质子交换膜水电解制氢膜电极研究进展

doi:10.16085/j.issn.1000-6613.2022-0383

摘要/Abstract

摘要：

质子交换膜水电解（PEMWE）制氢具有可适用于风能太阳能等可再生能源的间歇性和波动性、能量转换效率高、启动快速、占地小等优点，成为目前绿氢制取重点关注的技术。膜电极作为水电解制氢关键核心部件，对于水电解制氢的性能、效率和寿命至关重要，并随着量产规模的扩大在系统成本中的占比越来越高。发展高性能、低成本和高耐久性的膜电极对于绿氢的低成本大规模制取具有重要意义。本文综述了近年来质子交换膜电解水制氢膜电极中质子交换膜、催化层、多孔传输层等关键材料部件以及膜电极制备技术的研究进展和成果，并进行了简要评述。从膜电极设计和开发的角度系统地梳理了如何提高电解制氢性能、降低水电解制氢膜电极成本等方面的进展。最后，就未来膜电极研发的方向提出了建议。

关键词: 水电解制氢, 膜电极, 质子交换膜, 催化层, 多孔传输层

Abstract:

Hydrogen production from proton exchange membrane water electrolysis (PEMWE) has the advantages of its adaptability to intermittence and fluctuation of renewable energy such as wind and solar energy, high energy conversion efficiency, start-up quickly, small volume, etc., It has attracted great attention as a technology for green hydrogen production. Membrane electrode assembly (MEA), a key parts of hydrogen production from water electrolysis, is of significant importance to the performance, efficiency and lifetime of water electrolysis. Furthermore, its cost contribution to the overall system increases significantly with the increase of production capacity. It is critical to develop MEA with high performance, low cost and high durability for the large scale production of low cost green hydrogen. In this paper,the research progress and achievements of some key materials and components for MEA of PEMWE, including proton exchange membrane, catalyst layer, porous transport layer etc., as well as manufacturing technology of MEA are reviewed. Some progress on how to improve performance of hydrogen generation from water electrolysis, how to reduce the cost of MEA, etc., are systematically analyzed from the aspect of MEA design and development. Finally, some future research directions are proposed.

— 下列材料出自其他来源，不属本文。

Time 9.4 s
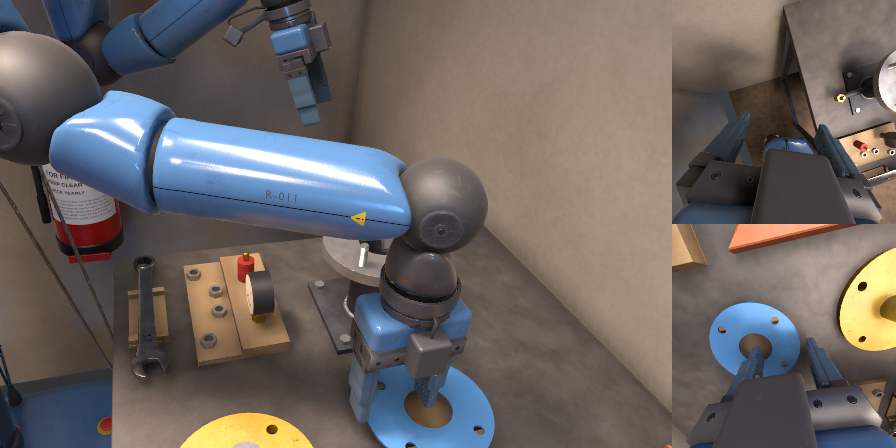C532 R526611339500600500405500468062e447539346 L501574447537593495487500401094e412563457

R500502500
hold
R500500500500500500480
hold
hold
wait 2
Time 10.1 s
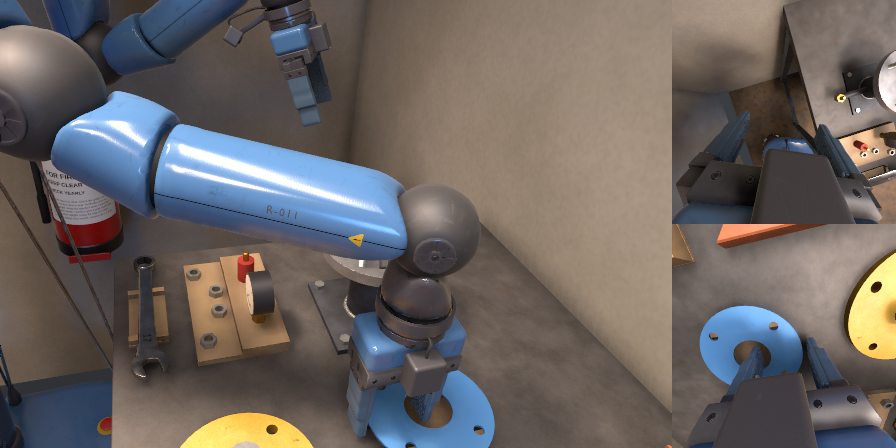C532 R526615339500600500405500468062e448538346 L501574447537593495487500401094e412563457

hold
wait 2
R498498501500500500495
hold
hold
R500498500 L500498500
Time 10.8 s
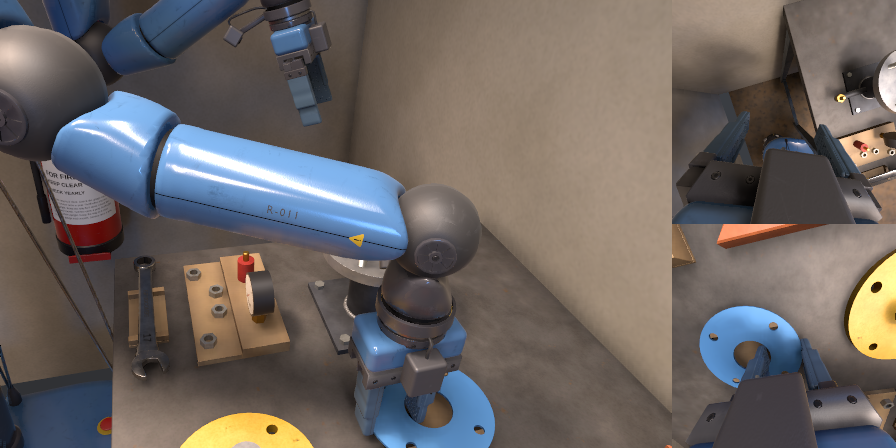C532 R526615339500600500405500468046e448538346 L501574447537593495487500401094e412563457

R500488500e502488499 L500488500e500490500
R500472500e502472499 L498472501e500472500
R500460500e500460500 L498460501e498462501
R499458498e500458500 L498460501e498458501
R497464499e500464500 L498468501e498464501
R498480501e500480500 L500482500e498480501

Key words: hydrogen production by water electrolysis, membrane electrode assembly, proton exchange membrane, catalyst layer, porous transport layer

中图分类号:

万年坊. 质子交换膜水电解制氢膜电极研究进展[J]. 化工进展, 2022, 41(12): 6385-6394.

WAN Nianfang. Research progress of membrane electrode assembly of proton exchange membrane water electrolysis for hydrogen production[J]. Chemical Industry and Engineering Progress, 2022, 41(12): 6385-6394.

图/表 6

图1 膜电极结构组成示意图

图2 长支链Nafion和短支链Aquivion全氟磺酸膜聚合物结构[15]

图3 阳极催化层添加物及IrO2载量对于电解性能的影响[41]

图4 3M有序化电解水膜电极阳极结构[50]

图5 Nb/Ti涂层不锈钢网多孔传输层示意图[55]

图6 卷对卷CCM涂布过程示例 [73]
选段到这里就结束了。